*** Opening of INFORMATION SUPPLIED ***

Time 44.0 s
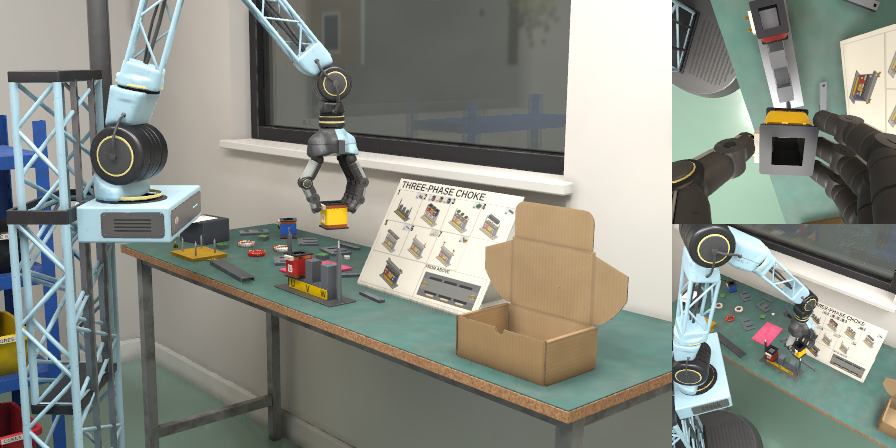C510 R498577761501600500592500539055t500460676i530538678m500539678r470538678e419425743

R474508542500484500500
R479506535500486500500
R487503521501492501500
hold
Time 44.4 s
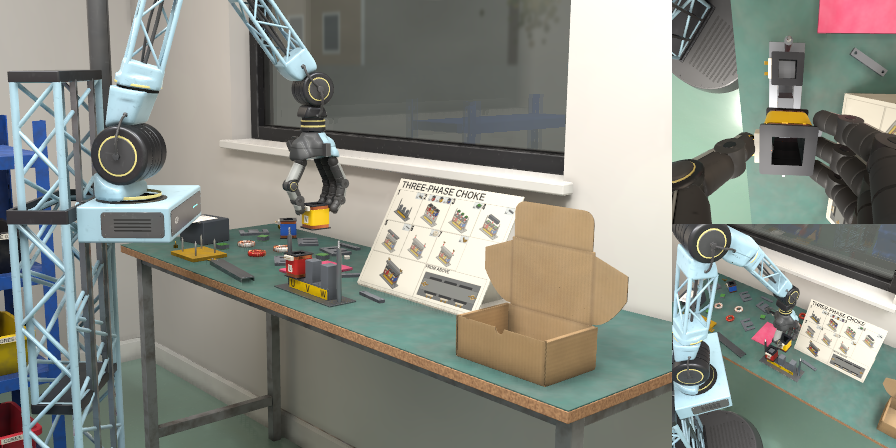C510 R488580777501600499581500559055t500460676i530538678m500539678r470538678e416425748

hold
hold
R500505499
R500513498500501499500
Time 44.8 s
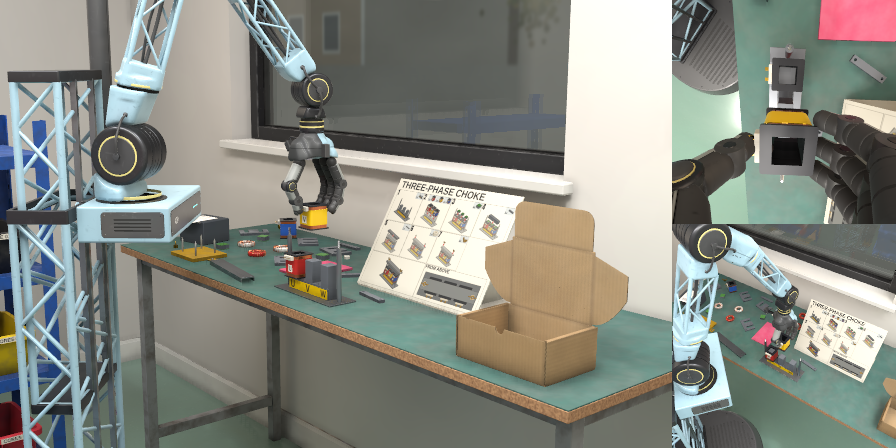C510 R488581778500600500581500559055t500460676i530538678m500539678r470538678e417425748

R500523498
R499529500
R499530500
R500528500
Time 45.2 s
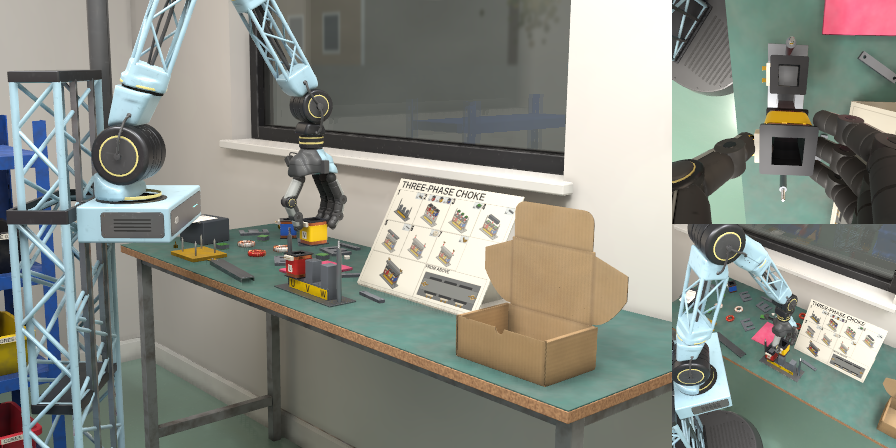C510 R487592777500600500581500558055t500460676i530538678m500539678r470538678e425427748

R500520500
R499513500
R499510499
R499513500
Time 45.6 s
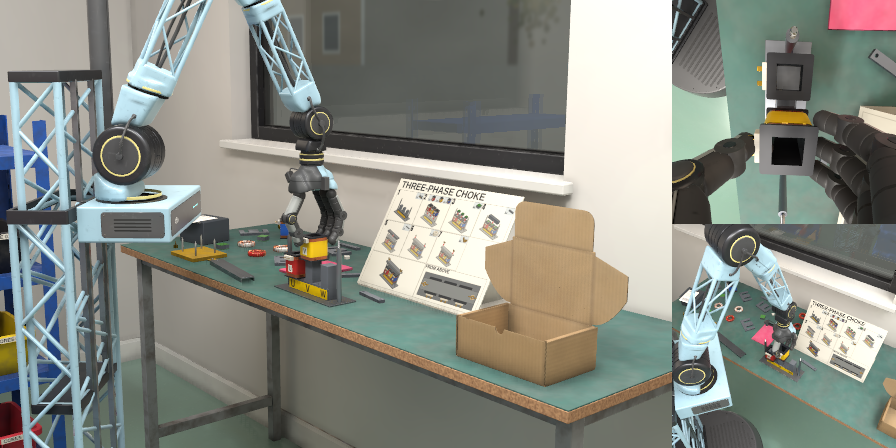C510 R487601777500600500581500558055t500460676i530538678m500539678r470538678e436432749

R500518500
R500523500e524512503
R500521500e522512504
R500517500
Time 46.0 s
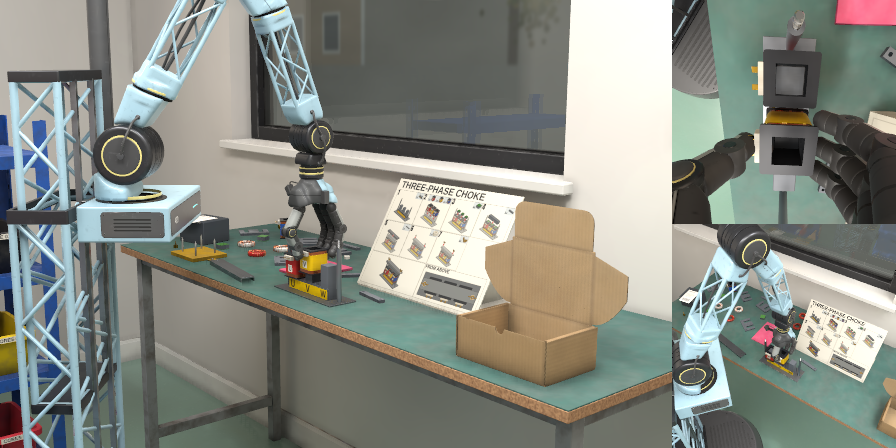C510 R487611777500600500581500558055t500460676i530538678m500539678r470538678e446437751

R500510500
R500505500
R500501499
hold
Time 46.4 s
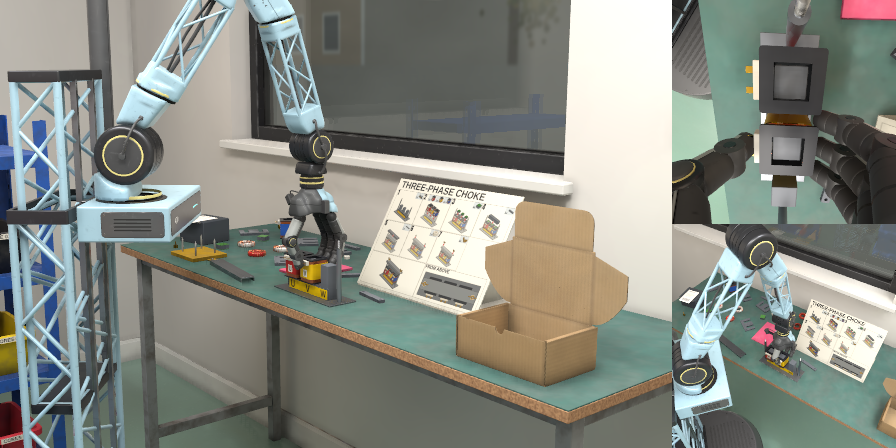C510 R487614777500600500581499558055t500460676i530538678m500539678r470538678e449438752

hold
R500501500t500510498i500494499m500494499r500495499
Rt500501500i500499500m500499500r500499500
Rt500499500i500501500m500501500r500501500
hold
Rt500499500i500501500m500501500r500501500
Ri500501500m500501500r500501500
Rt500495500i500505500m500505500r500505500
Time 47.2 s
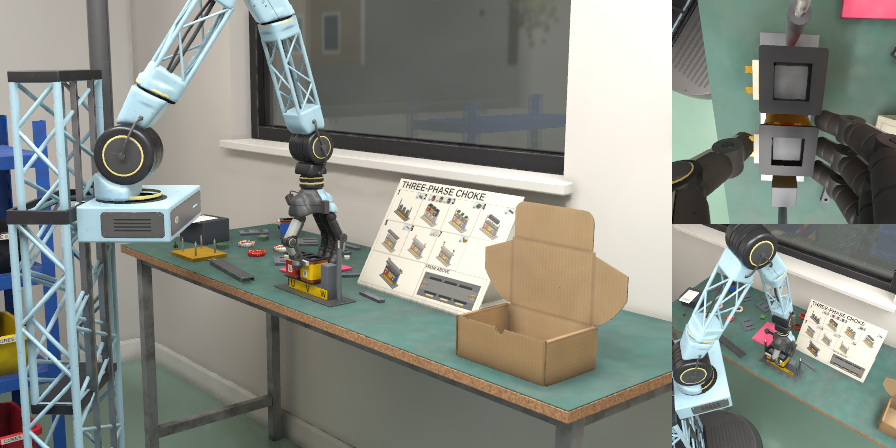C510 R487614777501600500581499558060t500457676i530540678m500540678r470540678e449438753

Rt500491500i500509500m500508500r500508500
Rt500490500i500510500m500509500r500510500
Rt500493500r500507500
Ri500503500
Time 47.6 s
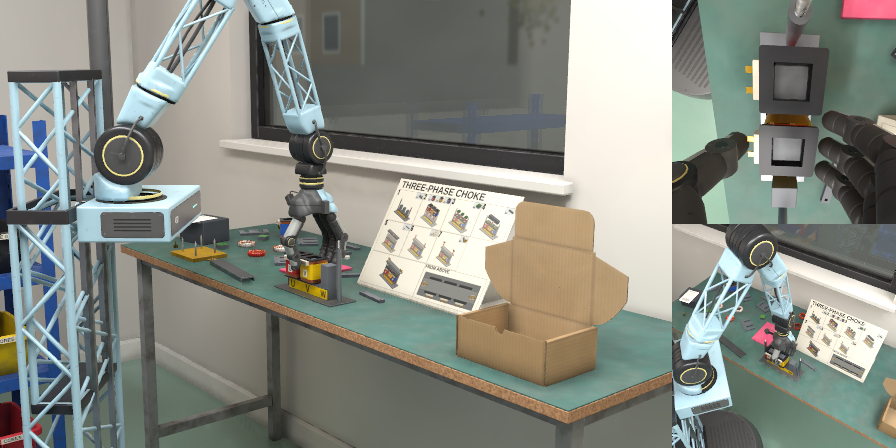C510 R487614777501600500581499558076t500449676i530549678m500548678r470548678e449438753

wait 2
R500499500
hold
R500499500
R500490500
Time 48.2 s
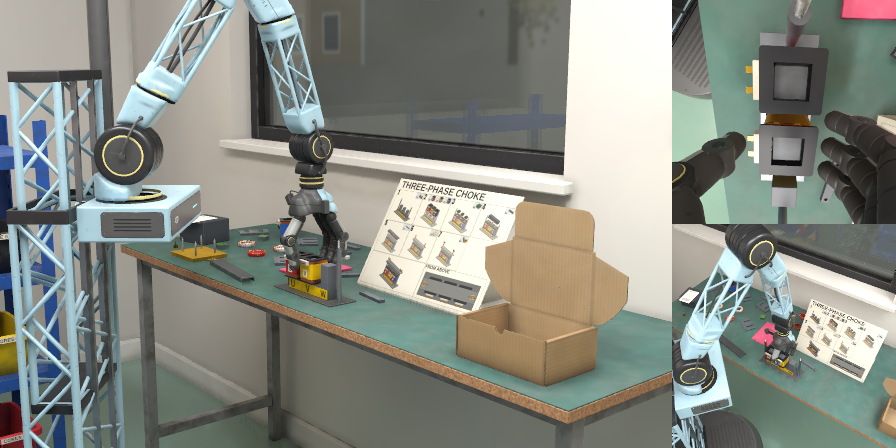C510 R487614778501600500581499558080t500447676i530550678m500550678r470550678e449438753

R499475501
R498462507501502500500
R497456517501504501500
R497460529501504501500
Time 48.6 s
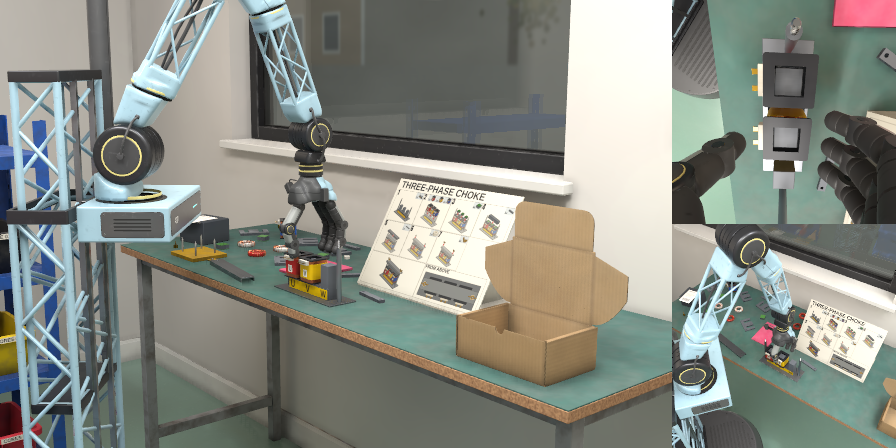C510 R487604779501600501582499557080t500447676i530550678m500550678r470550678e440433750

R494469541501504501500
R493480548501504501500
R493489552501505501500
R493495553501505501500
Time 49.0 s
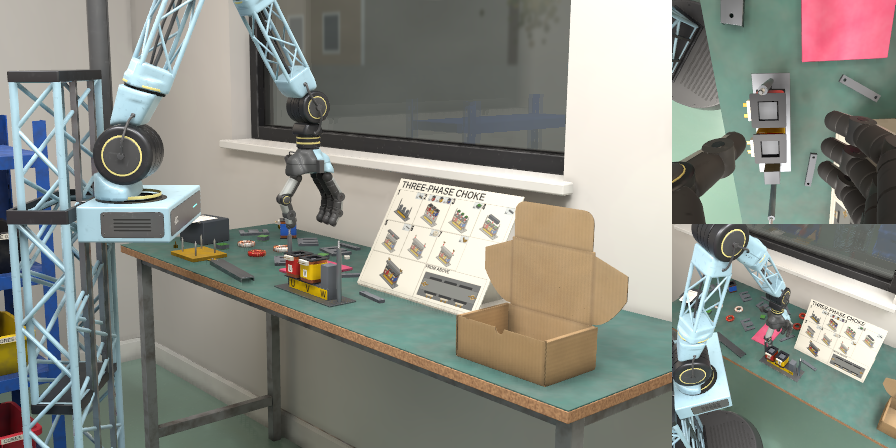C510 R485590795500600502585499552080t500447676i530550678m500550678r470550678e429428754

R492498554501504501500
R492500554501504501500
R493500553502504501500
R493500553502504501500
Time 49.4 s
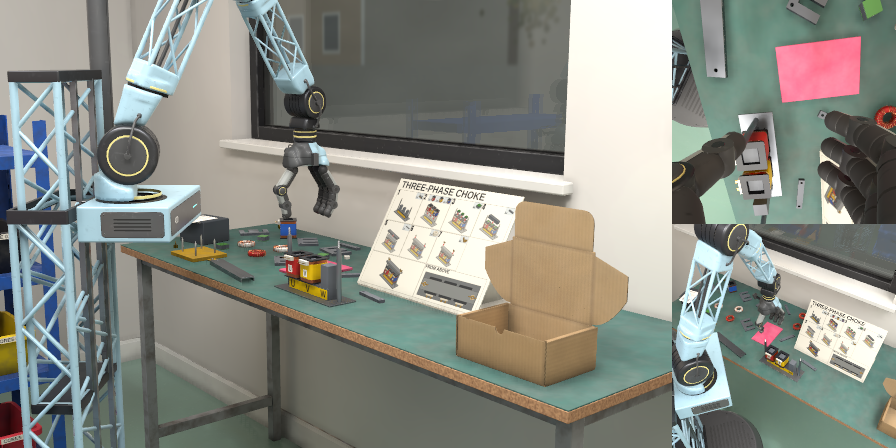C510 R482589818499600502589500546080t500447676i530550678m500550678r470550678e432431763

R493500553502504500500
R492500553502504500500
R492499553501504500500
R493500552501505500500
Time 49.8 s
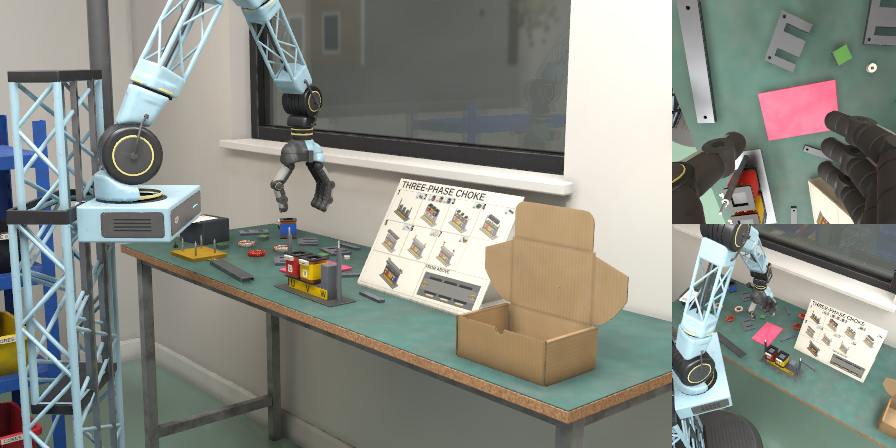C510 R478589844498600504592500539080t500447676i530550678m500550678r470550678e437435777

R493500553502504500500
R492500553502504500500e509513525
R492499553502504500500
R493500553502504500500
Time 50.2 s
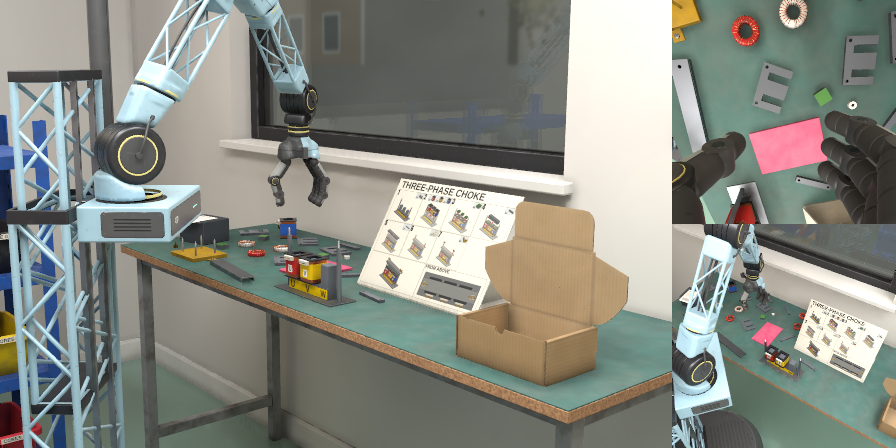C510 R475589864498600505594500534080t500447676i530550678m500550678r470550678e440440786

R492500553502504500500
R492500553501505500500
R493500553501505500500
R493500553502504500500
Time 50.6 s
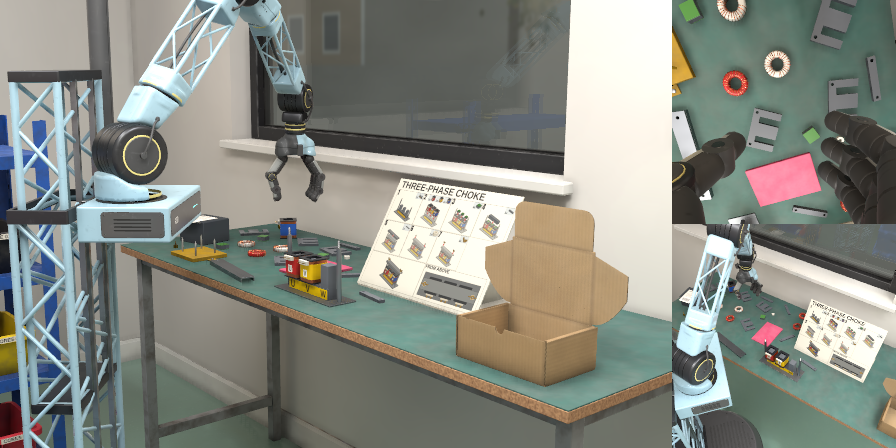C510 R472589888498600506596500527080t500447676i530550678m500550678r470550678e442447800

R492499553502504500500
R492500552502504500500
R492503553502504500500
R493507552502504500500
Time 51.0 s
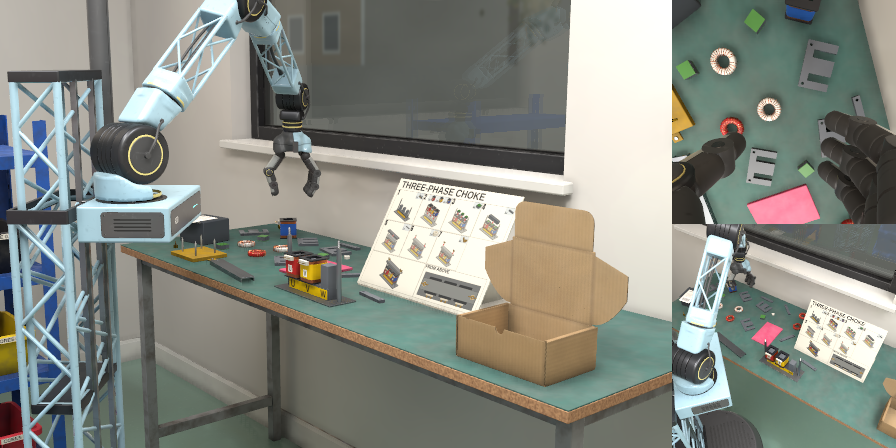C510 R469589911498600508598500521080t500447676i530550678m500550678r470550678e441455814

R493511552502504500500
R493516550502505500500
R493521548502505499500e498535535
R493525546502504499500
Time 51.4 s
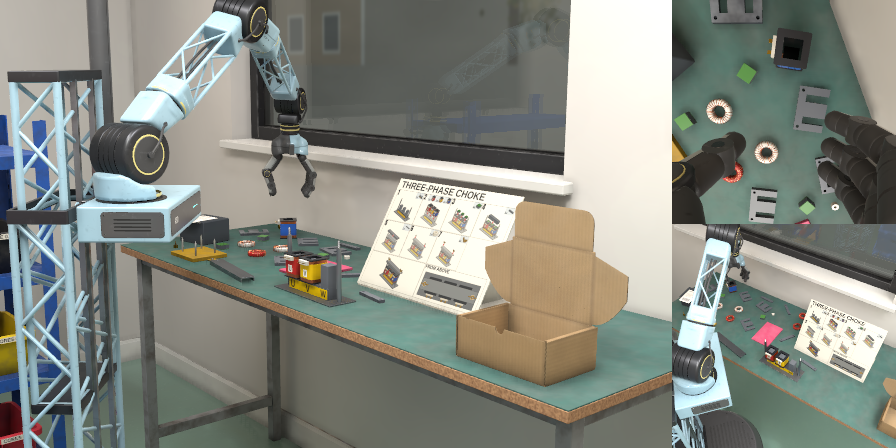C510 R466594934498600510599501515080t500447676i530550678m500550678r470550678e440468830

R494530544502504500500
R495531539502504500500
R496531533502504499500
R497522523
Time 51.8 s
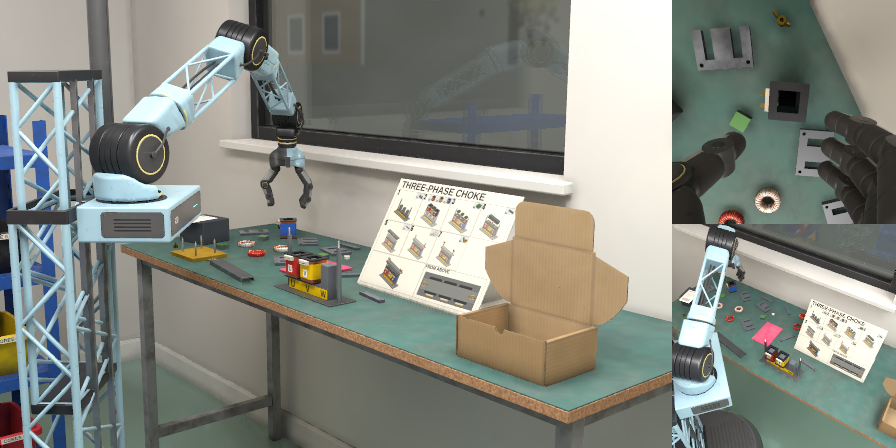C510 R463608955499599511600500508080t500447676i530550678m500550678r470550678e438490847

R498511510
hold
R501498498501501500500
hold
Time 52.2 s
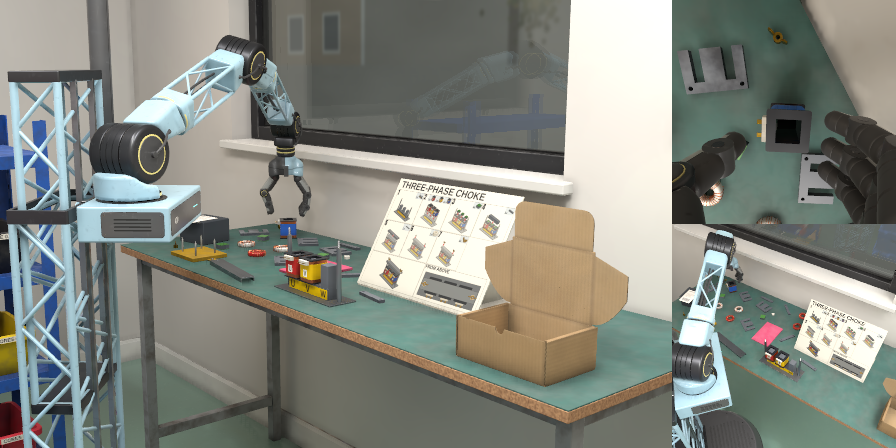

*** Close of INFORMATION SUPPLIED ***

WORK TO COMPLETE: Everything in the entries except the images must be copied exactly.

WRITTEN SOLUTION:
Time 44.0 s
C510 R498577761501600500592500539055t500460676i530538678m500539678r470538678e419425743

R474508542500484500500
R479506535500486500500
R487503521501492501500
hold
Time 44.4 s
C510 R488580777501600499581500559055t500460676i530538678m500539678r470538678e416425748

hold
hold
R500505499
R500513498500501499500
Time 44.8 s
C510 R488581778500600500581500559055t500460676i530538678m500539678r470538678e417425748

R500523498
R499529500
R499530500
R500528500
Time 45.2 s
C510 R487592777500600500581500558055t500460676i530538678m500539678r470538678e425427748

R500520500
R499513500
R499510499
R499513500
Time 45.6 s
C510 R487601777500600500581500558055t500460676i530538678m500539678r470538678e436432749

R500518500
R500523500e524512503
R500521500e522512504
R500517500
Time 46.0 s
C510 R487611777500600500581500558055t500460676i530538678m500539678r470538678e446437751

R500510500
R500505500
R500501499
hold
Time 46.4 s
C510 R487614777500600500581499558055t500460676i530538678m500539678r470538678e449438752

hold
R500501500t500510498i500494499m500494499r500495499
Rt500501500i500499500m500499500r500499500
Rt500499500i500501500m500501500r500501500
hold
Rt500499500i500501500m500501500r500501500
Ri500501500m500501500r500501500
Rt500495500i500505500m500505500r500505500
Time 47.2 s
C510 R487614777501600500581499558060t500457676i530540678m500540678r470540678e449438753

Rt500491500i500509500m500508500r500508500
Rt500490500i500510500m500509500r500510500
Rt500493500r500507500
Ri500503500
Time 47.6 s
C510 R487614777501600500581499558076t500449676i530549678m500548678r470548678e449438753

wait 2
R500499500
hold
R500499500
R500490500
Time 48.2 s
C510 R487614778501600500581499558080t500447676i530550678m500550678r470550678e449438753

R499475501
R498462507501502500500
R497456517501504501500
R497460529501504501500
Time 48.6 s
C510 R487604779501600501582499557080t500447676i530550678m500550678r470550678e440433750

R494469541501504501500
R493480548501504501500
R493489552501505501500
R493495553501505501500
Time 49.0 s
C510 R485590795500600502585499552080t500447676i530550678m500550678r470550678e429428754

R492498554501504501500
R492500554501504501500
R493500553502504501500
R493500553502504501500
Time 49.4 s
C510 R482589818499600502589500546080t500447676i530550678m500550678r470550678e432431763

R493500553502504500500
R492500553502504500500
R492499553501504500500
R493500552501505500500
Time 49.8 s
C510 R478589844498600504592500539080t500447676i530550678m500550678r470550678e437435777

R493500553502504500500
R492500553502504500500e509513525
R492499553502504500500
R493500553502504500500
Time 50.2 s
C510 R475589864498600505594500534080t500447676i530550678m500550678r470550678e440440786

R492500553502504500500
R492500553501505500500
R493500553501505500500
R493500553502504500500
Time 50.6 s
C510 R472589888498600506596500527080t500447676i530550678m500550678r470550678e442447800

R492499553502504500500
R492500552502504500500
R492503553502504500500
R493507552502504500500
Time 51.0 s
C510 R469589911498600508598500521080t500447676i530550678m500550678r470550678e441455814

R493511552502504500500
R493516550502505500500
R493521548502505499500e498535535
R493525546502504499500
Time 51.4 s
C510 R466594934498600510599501515080t500447676i530550678m500550678r470550678e440468830

R494530544502504500500
R495531539502504500500
R496531533502504499500
R497522523
Time 51.8 s
C510 R463608955499599511600500508080t500447676i530550678m500550678r470550678e438490847

R498511510
hold
R501498498501501500500
hold
Time 52.2 s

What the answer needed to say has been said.